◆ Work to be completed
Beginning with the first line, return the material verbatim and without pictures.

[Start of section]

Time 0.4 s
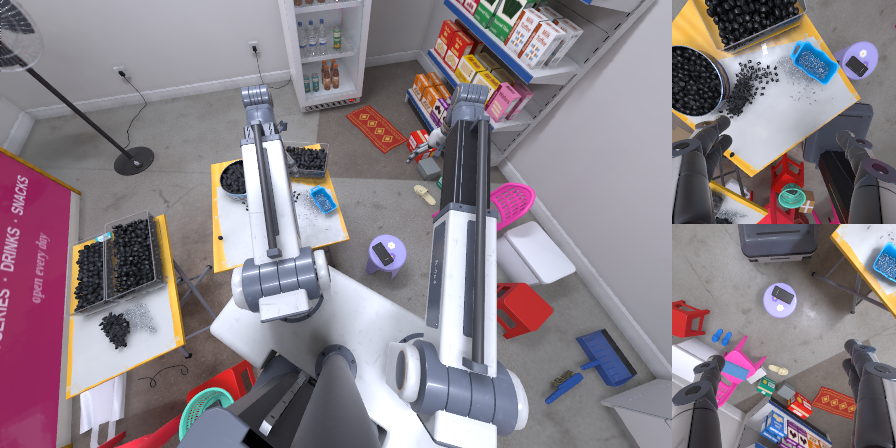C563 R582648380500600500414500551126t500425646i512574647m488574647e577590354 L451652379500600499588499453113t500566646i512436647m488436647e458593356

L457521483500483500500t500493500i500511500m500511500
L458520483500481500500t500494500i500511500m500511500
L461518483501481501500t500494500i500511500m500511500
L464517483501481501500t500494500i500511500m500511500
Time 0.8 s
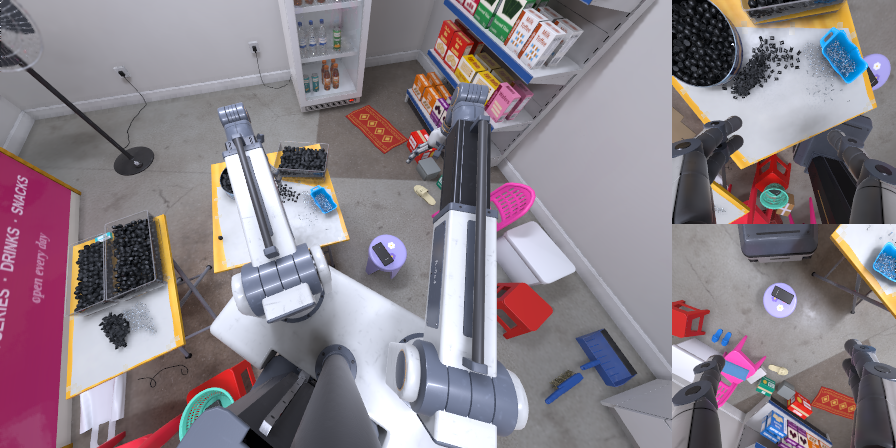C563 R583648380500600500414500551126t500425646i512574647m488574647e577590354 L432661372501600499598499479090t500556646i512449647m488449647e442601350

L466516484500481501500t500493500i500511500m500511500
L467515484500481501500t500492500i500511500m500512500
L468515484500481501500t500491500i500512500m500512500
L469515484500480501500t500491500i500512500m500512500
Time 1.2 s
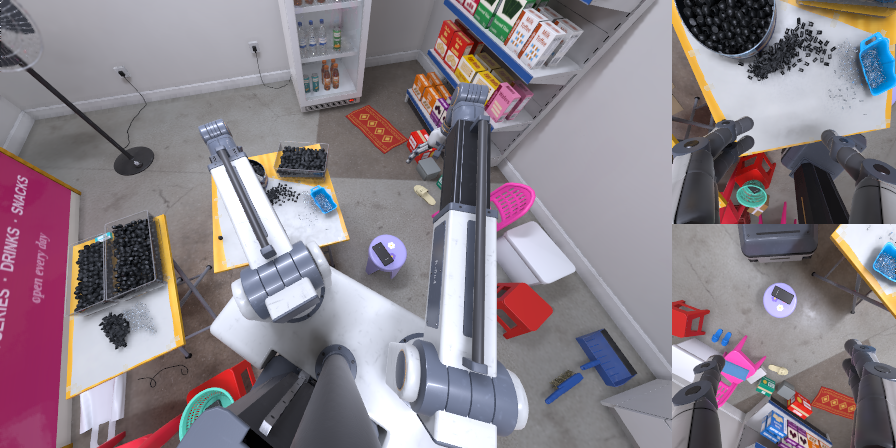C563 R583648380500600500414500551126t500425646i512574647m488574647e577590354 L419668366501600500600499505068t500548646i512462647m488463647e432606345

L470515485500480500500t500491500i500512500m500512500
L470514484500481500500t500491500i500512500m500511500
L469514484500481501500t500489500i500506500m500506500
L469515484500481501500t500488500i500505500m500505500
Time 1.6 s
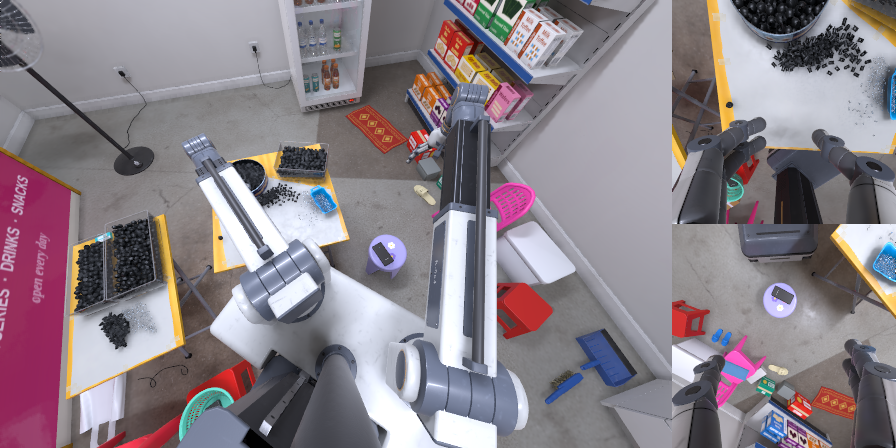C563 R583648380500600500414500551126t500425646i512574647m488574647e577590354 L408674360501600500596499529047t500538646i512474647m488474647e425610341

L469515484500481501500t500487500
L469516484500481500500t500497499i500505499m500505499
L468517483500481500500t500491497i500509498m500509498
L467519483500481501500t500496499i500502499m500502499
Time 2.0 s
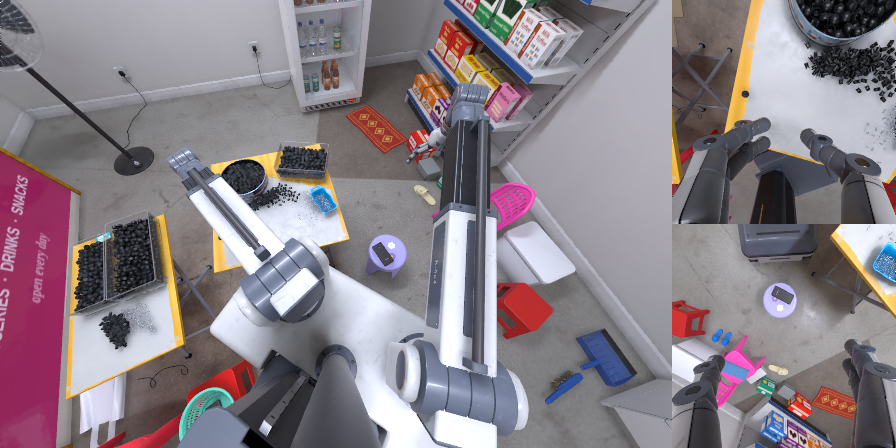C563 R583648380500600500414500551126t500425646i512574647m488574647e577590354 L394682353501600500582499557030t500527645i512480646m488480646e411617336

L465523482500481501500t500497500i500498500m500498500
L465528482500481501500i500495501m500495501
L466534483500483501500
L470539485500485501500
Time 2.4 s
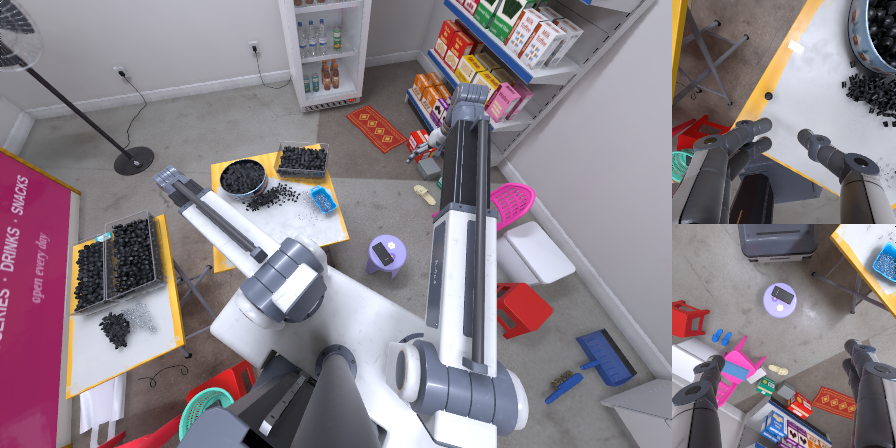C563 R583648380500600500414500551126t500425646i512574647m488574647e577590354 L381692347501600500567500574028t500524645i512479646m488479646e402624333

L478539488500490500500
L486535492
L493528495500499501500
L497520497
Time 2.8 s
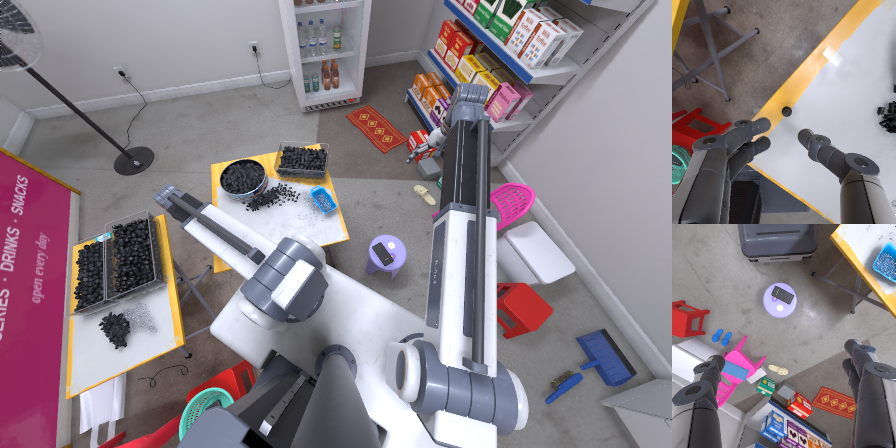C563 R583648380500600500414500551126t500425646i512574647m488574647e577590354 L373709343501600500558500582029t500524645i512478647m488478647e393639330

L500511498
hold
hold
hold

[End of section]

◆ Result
Time 0.4 s
C563 R582648380500600500414500551126t500425646i512574647m488574647e577590354 L451652379500600499588499453113t500566646i512436647m488436647e458593356

L457521483500483500500t500493500i500511500m500511500
L458520483500481500500t500494500i500511500m500511500
L461518483501481501500t500494500i500511500m500511500
L464517483501481501500t500494500i500511500m500511500
Time 0.8 s
C563 R583648380500600500414500551126t500425646i512574647m488574647e577590354 L432661372501600499598499479090t500556646i512449647m488449647e442601350

L466516484500481501500t500493500i500511500m500511500
L467515484500481501500t500492500i500511500m500512500
L468515484500481501500t500491500i500512500m500512500
L469515484500480501500t500491500i500512500m500512500
Time 1.2 s
C563 R583648380500600500414500551126t500425646i512574647m488574647e577590354 L419668366501600500600499505068t500548646i512462647m488463647e432606345

L470515485500480500500t500491500i500512500m500512500
L470514484500481500500t500491500i500512500m500511500
L469514484500481501500t500489500i500506500m500506500
L469515484500481501500t500488500i500505500m500505500
Time 1.6 s
C563 R583648380500600500414500551126t500425646i512574647m488574647e577590354 L408674360501600500596499529047t500538646i512474647m488474647e425610341

L469515484500481501500t500487500
L469516484500481500500t500497499i500505499m500505499
L468517483500481500500t500491497i500509498m500509498
L467519483500481501500t500496499i500502499m500502499
Time 2.0 s
C563 R583648380500600500414500551126t500425646i512574647m488574647e577590354 L394682353501600500582499557030t500527645i512480646m488480646e411617336

L465523482500481501500t500497500i500498500m500498500
L465528482500481501500i500495501m500495501
L466534483500483501500
L470539485500485501500
Time 2.4 s
C563 R583648380500600500414500551126t500425646i512574647m488574647e577590354 L381692347501600500567500574028t500524645i512479646m488479646e402624333

L478539488500490500500
L486535492
L493528495500499501500
L497520497
Time 2.8 s
C563 R583648380500600500414500551126t500425646i512574647m488574647e577590354 L373709343501600500558500582029t500524645i512478647m488478647e393639330

L500511498
hold
hold
hold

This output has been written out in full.